Advent

Advent has arrived; in fact, we are about to begin the second week. It seems like so long ago since we first had to close our churches, our schools, our businesses; and yet, it also seems as though the time has gone by very quickly.

Each Sunday during Advent we light the candles of the Advent wreath. Each candle corresponds to a different theme – a theme that guides our reflections during this season of prayer and preparation for the coming of Christ. The theme for the first week is hope. It represents not only the hope that Jesus’s birth brought into the world, but the hope we have for his return and for eternal life with him. The theme for the second week is peace. It represents not just peace in the world that would mean the end of war and animosity among nations and peoples, but the peace of God, which passes all understanding and fills our hearts with the desire to be closer to God. The theme for the third week is joy. Not just joy that we feel when things are going right in our world and that we share with those whom we love, but the joy of heaven that fills us with confidence in God’s love for us. Which brings us to the theme for the fourth week of Advent: love. It represents not only the love we have for one another, and not only our love for God through Jesus his Son, but also God’s great love for us that he showed us by sending Jesus to us on that first Christmas day so long ago.

As I write this, we are 21 days from Christmas day and just about to begin our tenth month of living with this pandemic.

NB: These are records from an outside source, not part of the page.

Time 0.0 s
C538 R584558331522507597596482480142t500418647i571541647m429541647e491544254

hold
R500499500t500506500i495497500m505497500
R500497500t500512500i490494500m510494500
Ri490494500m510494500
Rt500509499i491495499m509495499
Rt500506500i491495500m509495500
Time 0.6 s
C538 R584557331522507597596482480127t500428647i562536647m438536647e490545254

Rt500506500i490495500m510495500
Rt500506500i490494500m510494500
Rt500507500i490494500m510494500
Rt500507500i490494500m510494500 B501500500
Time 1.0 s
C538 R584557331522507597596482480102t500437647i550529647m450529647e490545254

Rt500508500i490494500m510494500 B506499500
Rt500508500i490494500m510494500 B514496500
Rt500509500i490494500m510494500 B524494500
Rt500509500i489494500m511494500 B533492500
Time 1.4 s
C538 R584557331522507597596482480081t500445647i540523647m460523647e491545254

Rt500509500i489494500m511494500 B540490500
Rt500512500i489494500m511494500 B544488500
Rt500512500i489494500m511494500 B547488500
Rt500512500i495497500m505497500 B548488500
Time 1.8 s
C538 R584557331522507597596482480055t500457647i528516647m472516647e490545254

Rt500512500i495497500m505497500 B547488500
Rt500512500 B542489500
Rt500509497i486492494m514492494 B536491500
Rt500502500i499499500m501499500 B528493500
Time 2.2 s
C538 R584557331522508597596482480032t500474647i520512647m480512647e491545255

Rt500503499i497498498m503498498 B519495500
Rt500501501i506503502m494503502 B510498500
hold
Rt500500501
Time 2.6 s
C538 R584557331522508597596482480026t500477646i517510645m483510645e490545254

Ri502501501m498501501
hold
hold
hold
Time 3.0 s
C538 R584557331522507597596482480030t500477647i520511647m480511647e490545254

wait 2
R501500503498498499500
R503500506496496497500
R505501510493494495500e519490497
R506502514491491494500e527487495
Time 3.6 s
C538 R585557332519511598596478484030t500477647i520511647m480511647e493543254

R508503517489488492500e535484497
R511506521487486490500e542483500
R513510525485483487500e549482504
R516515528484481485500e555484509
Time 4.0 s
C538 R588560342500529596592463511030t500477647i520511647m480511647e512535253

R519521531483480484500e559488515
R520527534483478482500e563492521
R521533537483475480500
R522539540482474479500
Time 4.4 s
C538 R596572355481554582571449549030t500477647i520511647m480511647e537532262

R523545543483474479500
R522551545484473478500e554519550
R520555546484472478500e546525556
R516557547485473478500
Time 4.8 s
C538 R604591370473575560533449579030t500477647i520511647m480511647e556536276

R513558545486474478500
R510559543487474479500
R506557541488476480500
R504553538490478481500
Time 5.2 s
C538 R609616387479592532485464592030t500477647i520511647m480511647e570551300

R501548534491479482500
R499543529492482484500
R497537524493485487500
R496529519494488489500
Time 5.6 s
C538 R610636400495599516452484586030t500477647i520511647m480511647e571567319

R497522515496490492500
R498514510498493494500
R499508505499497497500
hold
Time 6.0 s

For most of us, this will be a very different Christmas from what we are used to. But something to remember is this: Covid 19 might be able to interrupt our traditions, cancel our plans, and alter our activities, but it cannot cancel Christmas. We may not be able to celebrate as we are used to doing; our gatherings may be small and relatively quiet; but we can still know the hope, the peace, the joy and the love that the world received all those years ago when the Christ child was born to be, as the fifth candle on the wreath represents, the light of the world.
May God fill your hearts with hope, peace, joy and love.